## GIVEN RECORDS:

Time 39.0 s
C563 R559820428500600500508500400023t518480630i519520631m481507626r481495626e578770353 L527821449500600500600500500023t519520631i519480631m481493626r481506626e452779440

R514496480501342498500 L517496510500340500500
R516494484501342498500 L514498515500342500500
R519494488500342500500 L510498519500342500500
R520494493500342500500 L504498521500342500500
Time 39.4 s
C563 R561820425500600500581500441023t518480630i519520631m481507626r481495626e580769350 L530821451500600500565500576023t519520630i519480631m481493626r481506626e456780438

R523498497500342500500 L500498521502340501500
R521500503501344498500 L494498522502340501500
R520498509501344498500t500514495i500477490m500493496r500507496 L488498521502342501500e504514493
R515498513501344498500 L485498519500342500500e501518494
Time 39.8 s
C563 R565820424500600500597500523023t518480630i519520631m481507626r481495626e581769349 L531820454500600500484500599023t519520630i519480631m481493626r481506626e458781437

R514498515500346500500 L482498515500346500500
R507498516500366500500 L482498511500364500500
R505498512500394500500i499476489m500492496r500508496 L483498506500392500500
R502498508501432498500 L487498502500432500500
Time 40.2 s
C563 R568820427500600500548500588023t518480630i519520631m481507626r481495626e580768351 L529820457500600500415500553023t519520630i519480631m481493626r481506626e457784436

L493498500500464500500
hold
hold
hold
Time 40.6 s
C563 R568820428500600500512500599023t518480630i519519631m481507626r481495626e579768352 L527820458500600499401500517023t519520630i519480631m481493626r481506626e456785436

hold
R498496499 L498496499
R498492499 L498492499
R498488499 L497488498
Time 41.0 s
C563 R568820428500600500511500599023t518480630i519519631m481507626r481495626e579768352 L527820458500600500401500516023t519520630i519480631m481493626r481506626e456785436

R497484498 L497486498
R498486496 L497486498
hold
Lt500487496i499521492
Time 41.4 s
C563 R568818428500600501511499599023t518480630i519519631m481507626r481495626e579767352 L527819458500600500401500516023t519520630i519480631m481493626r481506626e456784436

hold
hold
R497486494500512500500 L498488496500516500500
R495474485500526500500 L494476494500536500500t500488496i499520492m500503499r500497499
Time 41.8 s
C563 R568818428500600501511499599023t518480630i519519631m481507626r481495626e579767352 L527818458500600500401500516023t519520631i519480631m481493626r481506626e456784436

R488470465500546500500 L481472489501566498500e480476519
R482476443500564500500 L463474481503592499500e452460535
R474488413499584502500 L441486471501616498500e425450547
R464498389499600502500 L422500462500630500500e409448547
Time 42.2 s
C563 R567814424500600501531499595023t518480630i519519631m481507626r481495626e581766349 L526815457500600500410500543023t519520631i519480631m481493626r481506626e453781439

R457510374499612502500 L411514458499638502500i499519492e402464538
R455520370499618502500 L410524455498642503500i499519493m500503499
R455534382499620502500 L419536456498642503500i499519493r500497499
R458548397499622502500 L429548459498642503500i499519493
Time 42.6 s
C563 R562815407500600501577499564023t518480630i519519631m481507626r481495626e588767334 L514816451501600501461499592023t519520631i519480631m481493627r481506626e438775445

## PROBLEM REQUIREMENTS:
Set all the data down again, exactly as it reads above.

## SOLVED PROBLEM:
Time 39.0 s
C563 R559820428500600500508500400023t518480630i519520631m481507626r481495626e578770353 L527821449500600500600500500023t519520631i519480631m481493626r481506626e452779440

R514496480501342498500 L517496510500340500500
R516494484501342498500 L514498515500342500500
R519494488500342500500 L510498519500342500500
R520494493500342500500 L504498521500342500500
Time 39.4 s
C563 R561820425500600500581500441023t518480630i519520631m481507626r481495626e580769350 L530821451500600500565500576023t519520630i519480631m481493626r481506626e456780438

R523498497500342500500 L500498521502340501500
R521500503501344498500 L494498522502340501500
R520498509501344498500t500514495i500477490m500493496r500507496 L488498521502342501500e504514493
R515498513501344498500 L485498519500342500500e501518494
Time 39.8 s
C563 R565820424500600500597500523023t518480630i519520631m481507626r481495626e581769349 L531820454500600500484500599023t519520630i519480631m481493626r481506626e458781437

R514498515500346500500 L482498515500346500500
R507498516500366500500 L482498511500364500500
R505498512500394500500i499476489m500492496r500508496 L483498506500392500500
R502498508501432498500 L487498502500432500500
Time 40.2 s
C563 R568820427500600500548500588023t518480630i519520631m481507626r481495626e580768351 L529820457500600500415500553023t519520630i519480631m481493626r481506626e457784436

L493498500500464500500
hold
hold
hold
Time 40.6 s
C563 R568820428500600500512500599023t518480630i519519631m481507626r481495626e579768352 L527820458500600499401500517023t519520630i519480631m481493626r481506626e456785436

hold
R498496499 L498496499
R498492499 L498492499
R498488499 L497488498
Time 41.0 s
C563 R568820428500600500511500599023t518480630i519519631m481507626r481495626e579768352 L527820458500600500401500516023t519520630i519480631m481493626r481506626e456785436

R497484498 L497486498
R498486496 L497486498
hold
Lt500487496i499521492
Time 41.4 s
C563 R568818428500600501511499599023t518480630i519519631m481507626r481495626e579767352 L527819458500600500401500516023t519520630i519480631m481493626r481506626e456784436

hold
hold
R497486494500512500500 L498488496500516500500
R495474485500526500500 L494476494500536500500t500488496i499520492m500503499r500497499
Time 41.8 s
C563 R568818428500600501511499599023t518480630i519519631m481507626r481495626e579767352 L527818458500600500401500516023t519520631i519480631m481493626r481506626e456784436

R488470465500546500500 L481472489501566498500e480476519
R482476443500564500500 L463474481503592499500e452460535
R474488413499584502500 L441486471501616498500e425450547
R464498389499600502500 L422500462500630500500e409448547
Time 42.2 s
C563 R567814424500600501531499595023t518480630i519519631m481507626r481495626e581766349 L526815457500600500410500543023t519520631i519480631m481493626r481506626e453781439

R457510374499612502500 L411514458499638502500i499519492e402464538
R455520370499618502500 L410524455498642503500i499519493m500503499
R455534382499620502500 L419536456498642503500i499519493r500497499
R458548397499622502500 L429548459498642503500i499519493
Time 42.6 s
C563 R562815407500600501577499564023t518480630i519519631m481507626r481495626e588767334 L514816451501600501461499592023t519520631i519480631m481493627r481506626e438775445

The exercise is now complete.